Saturday, July 28, 2007

A Good Influence

After writing my comic book supervillain post, I felt the sudden urge to ramble about Dick Tracy bad guys. Instead of overwhelming this blog with evil, I graciously relented until today, when criminality got the better of me.

Dick Tracy was a phase I went through after cars, dinosaurs, and superheroes. Chester Gould created such vivid characters that I would spend endless hours acting out battles and scenarios. In fifth grade, my culminating piece of writing was modeled on Dick Tracy. No one died, but my protagonist did pop the tires of a gangster's car with bullets from a Tommy Gun. Mrs. Elder didn't approve of the violence, and my masterpiece got a V (for very good) instead of the desired E (for excellent).

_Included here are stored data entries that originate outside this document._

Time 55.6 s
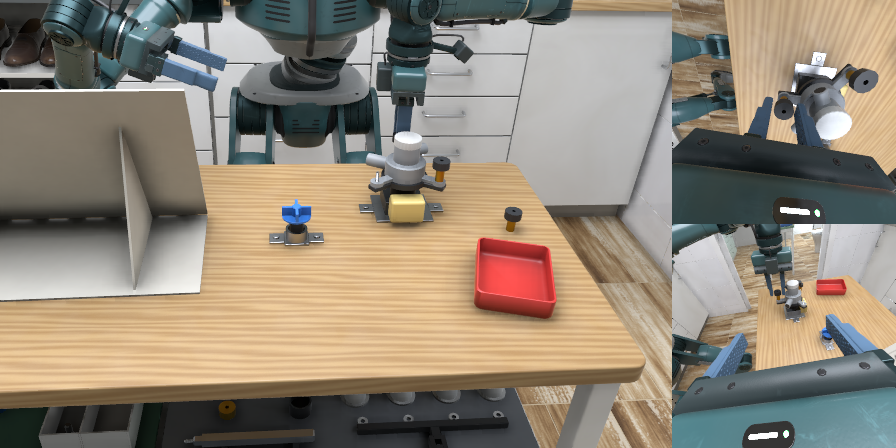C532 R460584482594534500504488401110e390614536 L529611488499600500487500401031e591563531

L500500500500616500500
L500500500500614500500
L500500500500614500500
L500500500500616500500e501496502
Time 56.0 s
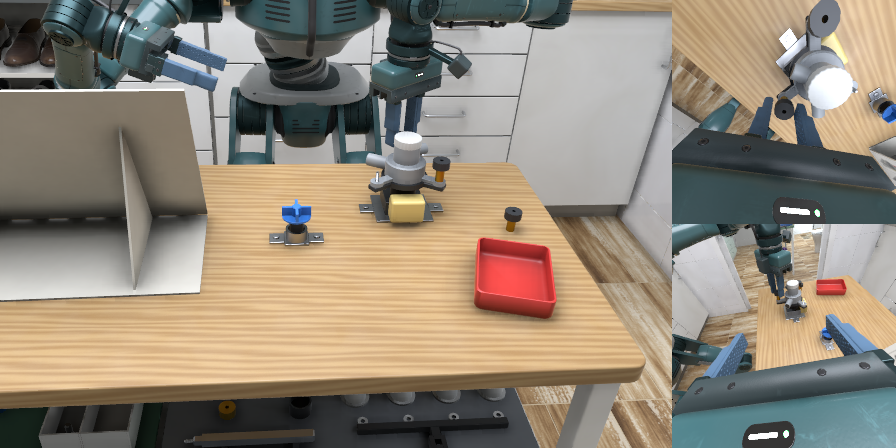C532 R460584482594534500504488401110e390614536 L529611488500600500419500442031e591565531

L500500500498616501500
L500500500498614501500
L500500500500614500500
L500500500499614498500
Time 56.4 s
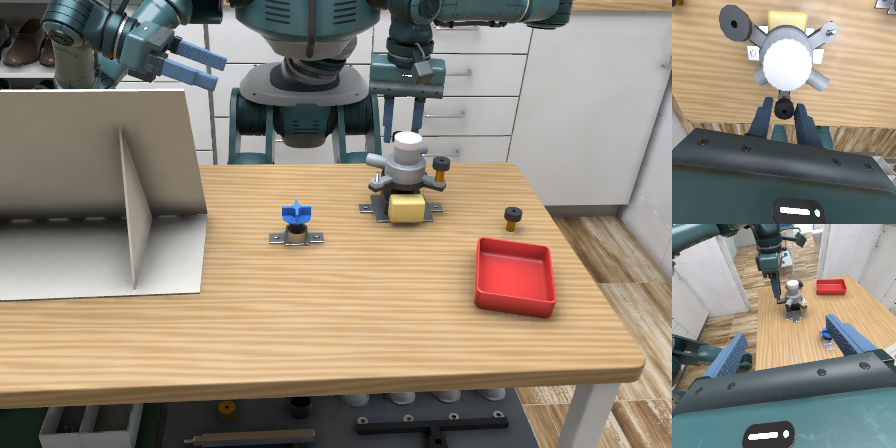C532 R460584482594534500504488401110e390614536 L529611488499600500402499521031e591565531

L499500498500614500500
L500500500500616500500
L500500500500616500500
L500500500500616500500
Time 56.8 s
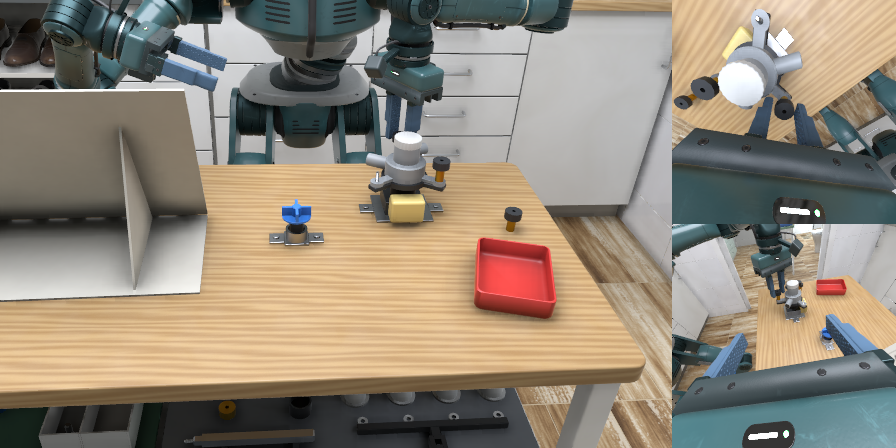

Gould would have probably received a U (for unsatisfactory), because he exploited every conceivable form of death and mutilation in Dick Tracy. Flattop drowned after getting caught between the struts under a dock. Littleface's ears were amputated after a frostbitten night in a freezer. The Brow was impaled on a flagpole after placing Tess Trueheart's foot in a time-released spiked clamp. (Actually, Tracy knocked him out a window onto the pole after flinging a glass inkwell into the Brow's grotesque forehead.)

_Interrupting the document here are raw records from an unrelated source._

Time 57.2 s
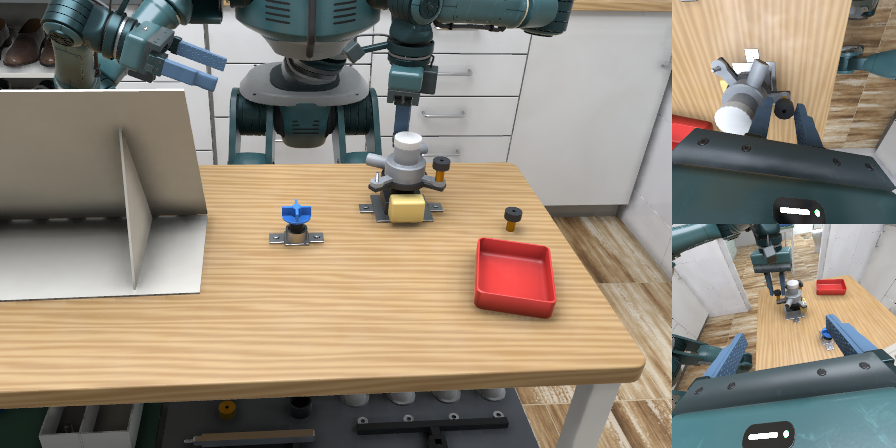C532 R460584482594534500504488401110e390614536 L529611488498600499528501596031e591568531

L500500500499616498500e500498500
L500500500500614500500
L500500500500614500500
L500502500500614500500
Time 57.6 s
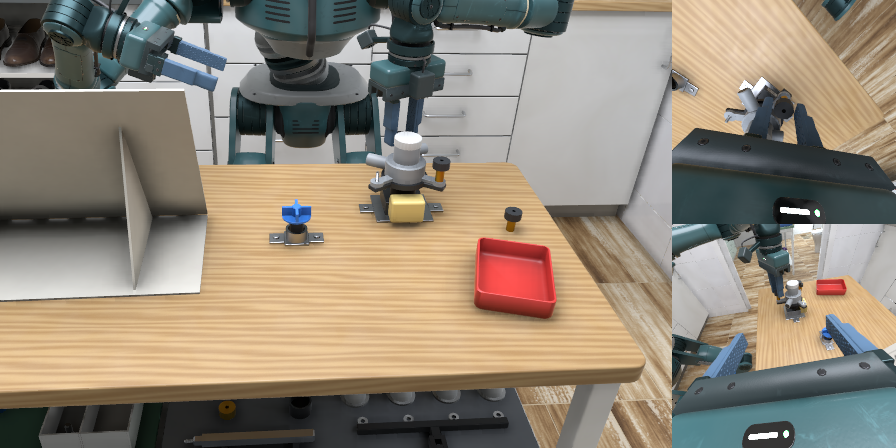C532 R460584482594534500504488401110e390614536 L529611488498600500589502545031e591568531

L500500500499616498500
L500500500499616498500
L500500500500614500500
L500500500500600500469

In the heyday of Dick Tracy, most of the villains were gangsters or Nazis. Pruneface (real name, Boche, an offensive name for a German in French) was a Nazi agent who tinkered with poison gas. Flattop was modelled on Depression-era gangster Pretty Boy Floyd; both harkened from the Cookson Hills of Oklahoma. Tracy's archenemy was the Big Boy, a crime boss modeled on Al Capone, who masterminded a litany of crimes and attempts on the yellow-coated detective's life. Early in the strip's history, the Big Boy bumped off Tess Trueheart's father, Tess being the girlfriend of Tracy.

The greatest facet of Dick Tracy's enemies was the vivid physical manifestation of their evil. The Mole issued orders to the underworld from his subterranean lair. Large claws, beady eyes, and a pointed snout made him a facsimile of his insectivorous namesake. Gargles ran an extortion ring, forcing his victims to buy fake mouthwash. The Evil Influence used his overpoweringly hypnotic eyes to rob and murder. For three consecutive Halloweens, I dressed up as Influence by blanching my face and adorning trenchcoat and fedora, attempting to imitate Gould's cadaverous creation. In Dick Tracy, as in comic books, the criminal is as indispensible as the crime fighter. Although comic villains never benefit from lives of crime, my imagination has stolen from them countless treasures.